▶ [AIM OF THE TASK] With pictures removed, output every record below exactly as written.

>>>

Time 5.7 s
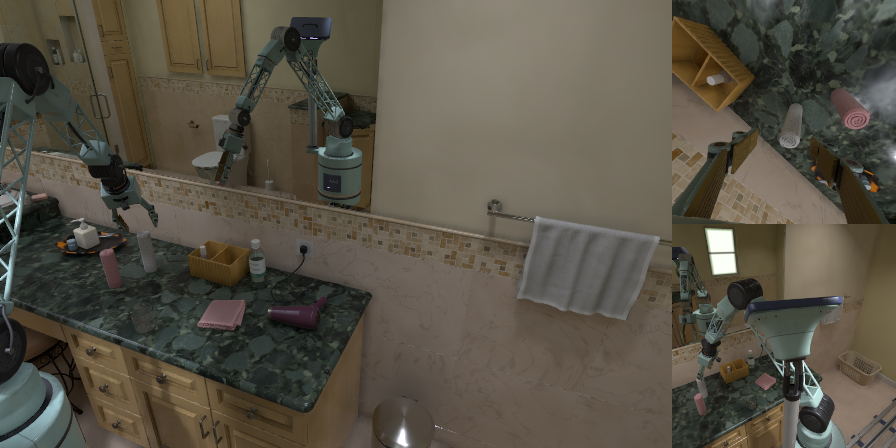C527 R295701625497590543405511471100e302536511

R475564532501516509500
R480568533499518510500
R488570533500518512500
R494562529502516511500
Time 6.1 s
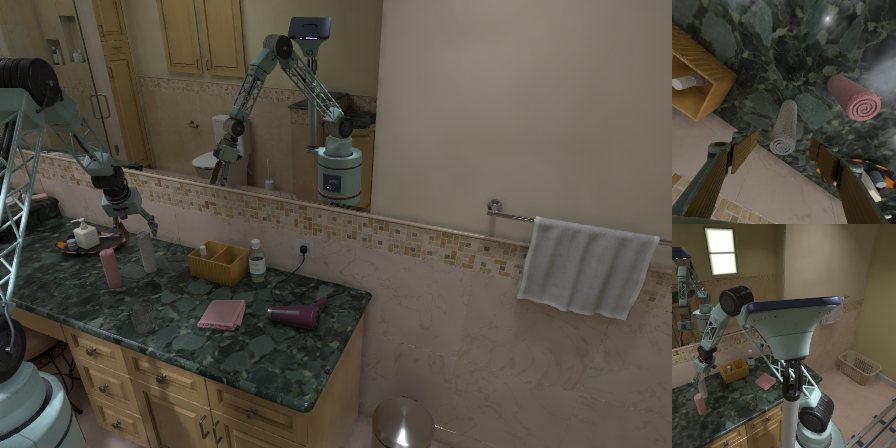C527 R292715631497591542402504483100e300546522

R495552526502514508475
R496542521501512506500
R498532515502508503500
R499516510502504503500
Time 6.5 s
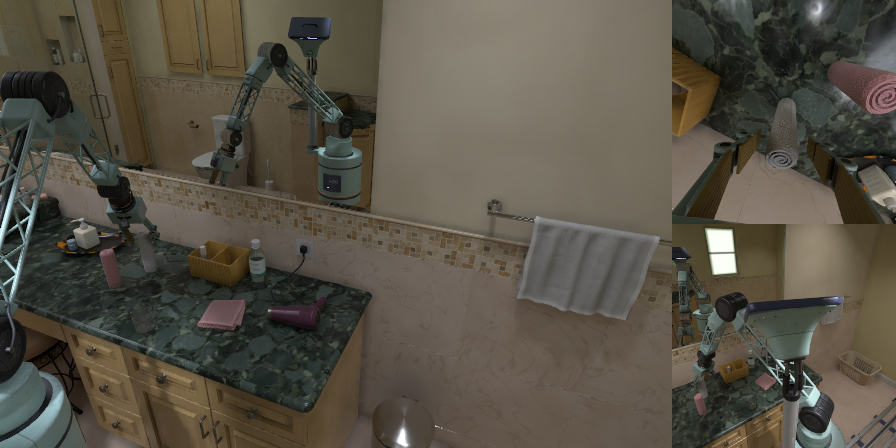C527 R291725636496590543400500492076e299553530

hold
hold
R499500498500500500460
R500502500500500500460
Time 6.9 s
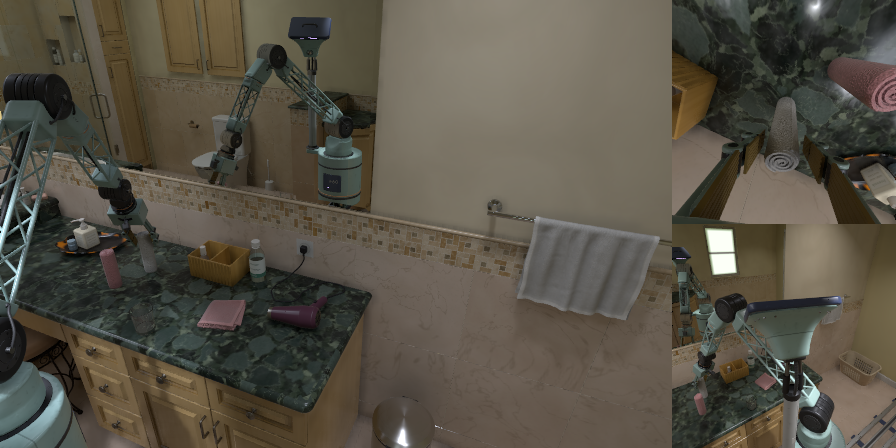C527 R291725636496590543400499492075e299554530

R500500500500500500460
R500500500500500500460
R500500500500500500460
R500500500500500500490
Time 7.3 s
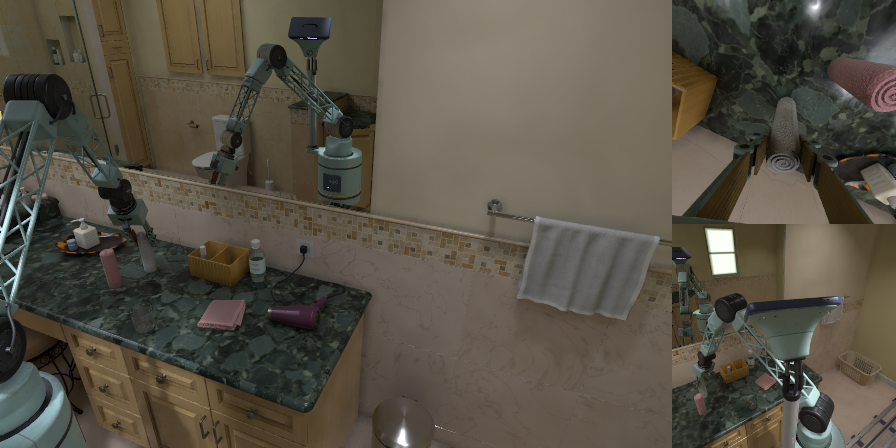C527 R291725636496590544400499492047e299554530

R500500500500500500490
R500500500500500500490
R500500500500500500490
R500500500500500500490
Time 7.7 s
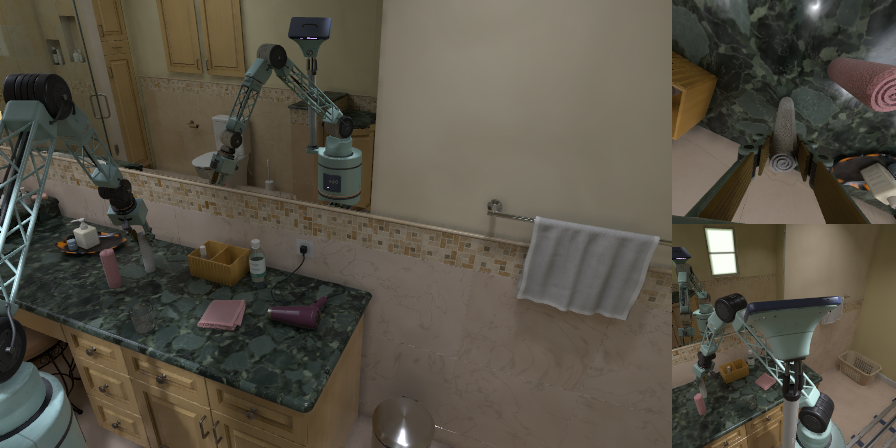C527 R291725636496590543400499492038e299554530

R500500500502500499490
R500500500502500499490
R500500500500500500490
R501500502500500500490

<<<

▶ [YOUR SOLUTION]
Time 5.7 s
C527 R295701625497590543405511471100e302536511

R475564532501516509500
R480568533499518510500
R488570533500518512500
R494562529502516511500
Time 6.1 s
C527 R292715631497591542402504483100e300546522

R495552526502514508475
R496542521501512506500
R498532515502508503500
R499516510502504503500
Time 6.5 s
C527 R291725636496590543400500492076e299553530

hold
hold
R499500498500500500460
R500502500500500500460
Time 6.9 s
C527 R291725636496590543400499492075e299554530

R500500500500500500460
R500500500500500500460
R500500500500500500460
R500500500500500500490
Time 7.3 s
C527 R291725636496590544400499492047e299554530

R500500500500500500490
R500500500500500500490
R500500500500500500490
R500500500500500500490
Time 7.7 s
C527 R291725636496590543400499492038e299554530

R500500500502500499490
R500500500502500499490
R500500500500500500490
R501500502500500500490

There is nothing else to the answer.